Did God not  engage in collation?  He most certainly did.  There was never a doubt in my mind.  He invited us to a banquet, the Eucharist, and sat and talked to us through His prophets, His apostles, and most especially through Jesus, His Son.  “What came to be through him was life, and this life was the light of the human race” (John 1:3).  The Word brought life.  The Word made flesh was “full of grace and truth” (John 1:14). 

In the modern world, words have become cheap.  With IPods and text-messaging, our shortcuts and abbreviations, with the jargon of a more complicated and complex world, a world full of words with seemingly little meaning, sometimes I think we are experiencing the results of placing too much emphasis upon a written word.  “The Word became flesh and made his dwelling among us” (John 1:14).  From before the beginning, the Word was more than a written word.  It was a Revelation, or better yet, an act of love bursting forth, coming down from heaven, fracturing the boundaries of whatever might confine it, including human sin, and entering the stage of human discourse so that creation would never be the same again.  In this way, we could receive “from his fullness… grace in place of grace” (John 1:16).   

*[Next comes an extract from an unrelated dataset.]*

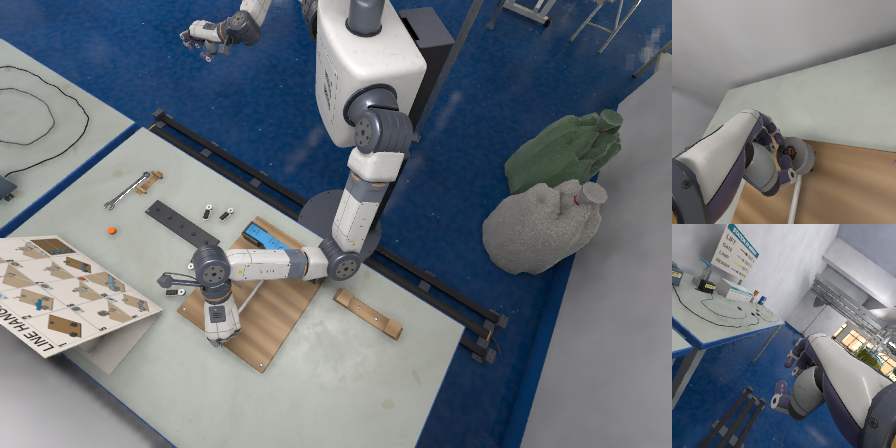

I thought of that when I was a child but not in the same way, when my mother would ask me to play on the piano her favorite Christmas carol, O Little Town of Bethlehem.   I heard angels breaking into song on a cloudless, chilly night in the city of David, through carols sung around a tree, and their words announcing a mystery that was as compelling as the desire to be with family on the birthday of the Prince of Peace.  It is a mystery no one can take from us because it is bigger than written words, though we must use them out of frustration to express our deepest truth.  There are words that mean more because they tell us of an eternal “Word,” at a collation that only God could have prepared.  “[H]e has spoken to us through the Son, whom he made heir of all things and through whom he created the universe, who is the refulgence of his glory, the very imprint of his being, and who sustains all things by his mighty word” (Hebrews 1:3).